Questão de timing
O chá de Xangai
Não é o mesmo
Que o de Londres.
Nem a hora é a mesma.
A língua, a louça, a cerimônia
Estão longe de serem as mesmas
(a 9.191 km de distância).
Então, qual a chance do chá das 5
Acontecer em Xangai?
É só atrasar o relógio em 7 horas
Para Xangai ficar no mesmo timing do Big Ben
Apesar do fuso-horário, a infusão é a mesma.
E depois do tempo necessário,
Os chás ficam bons. Tanto lá como lá.
Se atrasar… é só tomar outro chá para esperar:
O de cadeira.
*
Solidão
Solidão é silêncio
De estimação
É tecer casulo
Com seda própria
É manter a porta
Aberta para dentro
E, mesmo assim,
Não estar
Pra ninguém
Solidão
Deixa a gente
Preguiçosa
De gente
*
Voltando
A porta resiste
À minha entrada
Os móveis da sala
Estranham a minha
Presença
As paredes olham
Desconfiadas
O sofá não lembra
Do meu corpo
O silêncio das coisas
Tem o peso
Do esquecimento
Voltar é sempre
Difícil
*
Poeta primata
Meus primórdios não prometiam
Uma evolução lá muito primorosa
Quem me via logo previa,
Que boa coisa daqui
Não sairia
E não é que as previsões se confirmaram
Mas, enfim…
… Graças ao polegar opositor,
As primeiras palavras,
Com muito atraso, foram escritas.
Fiquei a meio-caminho da evolução poética:
Um poeta erectus, apenas.
Há milhões de anos de distância de meus pares:
Os poetas sapiens.
Com suas palavras complexas
Seus pacotes de referências
Sua relevância literária
É! Estou longe disso.
Sou um poeta-primata
E, detrás das grades das palavras,
Observo os visitantes desse zoológico humano
Para, depois, escrever alguma poesia barata.
*
Vem brincar
Escrever é parque de diversão.
Deixa a tua criança correr.
Deixa a tua criança brincar.
Põe uma palavra no papel (qualquer palavra)
Depois põe outra
E outra…
Muda de posição.
Joga pra cima e deixa cair pra ver se quebra.
Se quebrar pode ser poema.
Se não, é prosa, com certeza.
Gira a palavra na roda-gigante da tua imaginação
(A vida é um sobe e desce, por que escrever não seria?).
Desliga os pontos, solta as vírgulas, abre outros parágrafos.
DESRESPEITA AS GRAMÁTICAS.
Fala que é licença poética, que assim pode.
Tudo o que é livre
Cabe num livro
*
De joelhos para a poesia
O vendedor disse que poesia era na prateleira debaixo
Que jeito, senão ajoelhar?!
Não me importo
Desde que me entendo
Sempre reverenciei a poesia
Poesia é assim
Ou está na prateleira debaixo
E te deixa de joelhos,
Ou na última, lá em cima,
E se mostra inalcançável
Uma coisa é certa:
Nunca está fácil de pegar.
Só esticar a mão, e pronto
Poesia se preserva
É reservada, tímida.
Não vive por aí toda prosa
Por isso, não se chega a ela impunemente
É preciso certo esforço
Que jeito, senão ajoelhar?
**
Armando Liguori Junior nasceu em 12 de dezembro de 1964, em São Paulo, Brasil.
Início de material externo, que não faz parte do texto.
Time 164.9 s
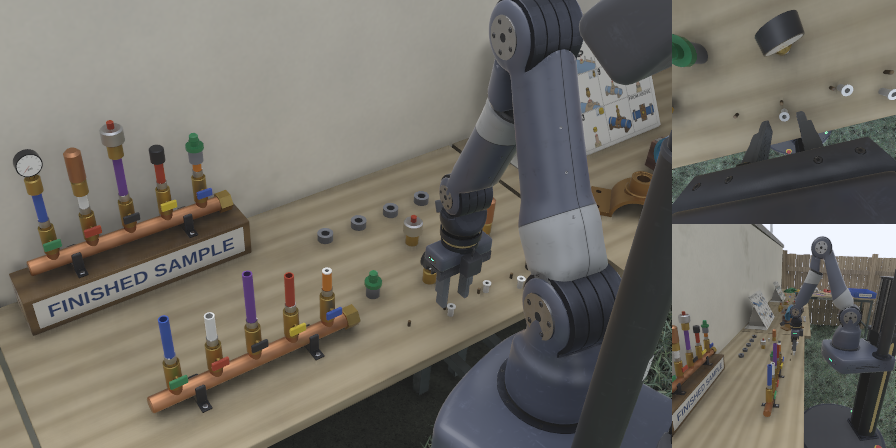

Formado em jornalismo pela PUC-SP, e artes cênicas pelo Teatro-Escola Célia Helena. Trabalha como redator, roteirista e ator. Tem três livros publicados; um de poemas (2009), TERRITÓRIOS pela Editora Scortecci, outro de dramaturgia: TEXTOS CURTOS PARA TEATRO E CINEMA (2017) pela Editora Giostri e A POESIA ESTÁ EM TUDO (2020) pela Editora Patuá. Escreveu, adaptou e atuou em diversos espetáculos da CIA OS TIOS (da qual é um dos fundadores), entre eles: DENTRO DO BOSQUE do filme Rashomon de Kurosawa e MATTEO PERDEU O EMPREGO, do livro de Gonçalo M. Tavares. Atualmente mantém um canal no YouTube (com o nome Armando Liguori), dedicado a leitura poética de diversos autores brasileiros e estrangeiros. Neste ano de 2020 completará 1000 poemas lidos.